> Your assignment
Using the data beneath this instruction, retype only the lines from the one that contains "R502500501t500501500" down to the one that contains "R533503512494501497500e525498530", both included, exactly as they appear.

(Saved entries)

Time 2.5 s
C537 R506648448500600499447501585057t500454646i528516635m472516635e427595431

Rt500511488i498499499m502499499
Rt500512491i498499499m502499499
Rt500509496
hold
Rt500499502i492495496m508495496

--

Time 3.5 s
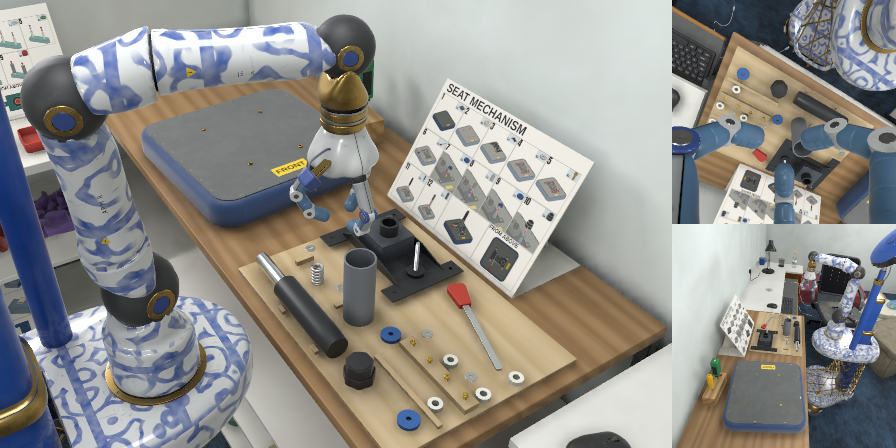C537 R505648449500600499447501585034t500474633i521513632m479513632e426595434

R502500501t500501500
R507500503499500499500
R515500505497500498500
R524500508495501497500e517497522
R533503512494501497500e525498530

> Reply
R502500501t500501500
R507500503499500499500
R515500505497500498500
R524500508495501497500e517497522
R533503512494501497500e525498530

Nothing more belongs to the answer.